Утопающая в тишине солнечного августовского полдня, изредка нарушаемой отзвуками далеких выстрелов, улица Мадзини открывалась взору пустынной и нетронутой. Такой ее увидал и молодой рабочий в шляпе из газетного листа, что с половины второго дня, забравшись на невысокие подмости, возился с мраморной плитой, которую ему поручили укрепить на пыльном кирпичном фасаде синагоги в двух метрах над землей. Фигура крестьянина, по воле войны вынужденного переехать в город и податься в каменщики, с самого начала потонула в свете, это он и сам сразу ощутил. Безмолвия, которое порождал все сводивший на нет августовский зной, не нарушила даже незаметно обступившая его и постепенно занявшая большую часть мостовой пестрая и разношерстная публика.

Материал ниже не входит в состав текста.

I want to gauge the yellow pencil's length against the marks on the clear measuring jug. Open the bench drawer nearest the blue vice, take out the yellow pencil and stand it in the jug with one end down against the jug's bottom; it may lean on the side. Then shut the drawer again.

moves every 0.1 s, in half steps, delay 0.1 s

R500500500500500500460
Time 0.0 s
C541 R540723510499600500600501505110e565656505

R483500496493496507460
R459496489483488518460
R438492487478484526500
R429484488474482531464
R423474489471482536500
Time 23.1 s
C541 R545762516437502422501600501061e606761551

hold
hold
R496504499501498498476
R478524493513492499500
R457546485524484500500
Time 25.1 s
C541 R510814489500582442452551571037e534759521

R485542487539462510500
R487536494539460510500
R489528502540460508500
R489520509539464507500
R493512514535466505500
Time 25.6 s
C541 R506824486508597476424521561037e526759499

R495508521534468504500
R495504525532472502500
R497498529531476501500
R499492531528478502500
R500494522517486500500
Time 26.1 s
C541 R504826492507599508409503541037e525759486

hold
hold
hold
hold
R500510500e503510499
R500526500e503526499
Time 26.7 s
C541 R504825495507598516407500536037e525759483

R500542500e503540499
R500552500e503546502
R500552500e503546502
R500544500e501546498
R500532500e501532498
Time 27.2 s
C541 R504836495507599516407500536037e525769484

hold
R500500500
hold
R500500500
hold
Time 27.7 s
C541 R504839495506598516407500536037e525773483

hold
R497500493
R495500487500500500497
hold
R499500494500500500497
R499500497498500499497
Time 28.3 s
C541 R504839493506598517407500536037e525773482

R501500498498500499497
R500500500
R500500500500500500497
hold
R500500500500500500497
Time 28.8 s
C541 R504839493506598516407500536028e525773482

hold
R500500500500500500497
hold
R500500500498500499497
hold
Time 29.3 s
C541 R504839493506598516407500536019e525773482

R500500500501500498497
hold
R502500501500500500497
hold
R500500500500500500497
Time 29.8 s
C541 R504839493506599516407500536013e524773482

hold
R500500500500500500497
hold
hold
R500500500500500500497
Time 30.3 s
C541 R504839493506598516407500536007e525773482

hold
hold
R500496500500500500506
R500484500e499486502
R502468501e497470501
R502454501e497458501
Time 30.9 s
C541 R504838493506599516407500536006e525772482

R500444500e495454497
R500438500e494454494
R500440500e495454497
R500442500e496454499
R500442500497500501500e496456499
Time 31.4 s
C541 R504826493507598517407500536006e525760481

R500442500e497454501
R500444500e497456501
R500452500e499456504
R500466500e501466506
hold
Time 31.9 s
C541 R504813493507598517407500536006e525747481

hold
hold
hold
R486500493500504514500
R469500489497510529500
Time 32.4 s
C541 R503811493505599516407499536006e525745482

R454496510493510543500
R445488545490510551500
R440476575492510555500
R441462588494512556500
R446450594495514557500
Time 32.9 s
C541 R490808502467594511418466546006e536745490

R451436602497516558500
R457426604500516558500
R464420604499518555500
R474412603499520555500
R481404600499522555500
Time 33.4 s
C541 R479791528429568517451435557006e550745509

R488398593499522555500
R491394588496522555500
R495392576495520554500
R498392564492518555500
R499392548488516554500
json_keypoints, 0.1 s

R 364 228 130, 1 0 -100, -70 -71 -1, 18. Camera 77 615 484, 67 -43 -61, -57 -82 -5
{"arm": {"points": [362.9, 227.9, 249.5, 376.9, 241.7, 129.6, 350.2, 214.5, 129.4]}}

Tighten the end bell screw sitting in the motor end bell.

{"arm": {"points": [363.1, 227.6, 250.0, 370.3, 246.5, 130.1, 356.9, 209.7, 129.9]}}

Первыми остановились двое молодых мужчин — бородатые партизаны в штанах до колен, с красными платками на шее, с автоматами через плечо и в очках на носу: студенты, из городских господ, подумал молодой крестьянин-каменщик, услышав их голоса и украдкой взглянув на них из-за плеча. Вскоре к ним прибавился священник в тяжелой черной сутане, на вид нисколько не страдающий от жары; следом за ним появился бойкий господин лет шестидесяти, с черной с проседью бородкой, в рубашке с расстегнутым воротничком, открывавшей взгляду невероятно впалую грудь и беспокойный кадык. Сей буржуа начав вполголоса читать то, что, по всей вероятности, было написано на плите — а это была бесконечная череда имен, — в какой-то момент прервался, чтобы взволнованно воскликнуть: «Сто восемьдесят три из четырехсот!» — словно эти имена и цифры могли касаться непосредственно его, Подетти Аристиде, родом из Боско-Мезола, оказавшегося в Ферраре случайно, не имевшего намерения задерживаться здесь ни на день дольше необходимого и озабоченного исключительно своей работой. «Евреи», — слышалось все больше голосов за спиной рабочего. Сто восемьдесят три еврея, депортированных в Германию и известно как погибших там, из четырехсот, проживавших в Ферраре до войны. Все ясно. Но секундочку. Эти сто восемьдесят три несчастных были выданы немцам не кем иным, как фашистами Республики Сало[15], а если допустить, что они, «tupin», «мышата»[16], могут однажды вернуться к власти (очень может быть, что в ожидании реванша они уже рыскают по дорогам, да небось еще и повязали на шею красный платок!), то разве не лучше делать вид, что и не знаешь вовсе, кто такие эти евреи? О, «мышата»! Неужто в подходящий момент они не повыскакивают из канав так же лихо, как попрятались в них перед приходом американцев, снова в своих мундирах крысиного цвета, с черепами на фесках и шевронах! Нет, нет, на дворе такие времена, что чем меньше ты знаешь — о евреях, о неевреях, о чем угодно, — тем лучше.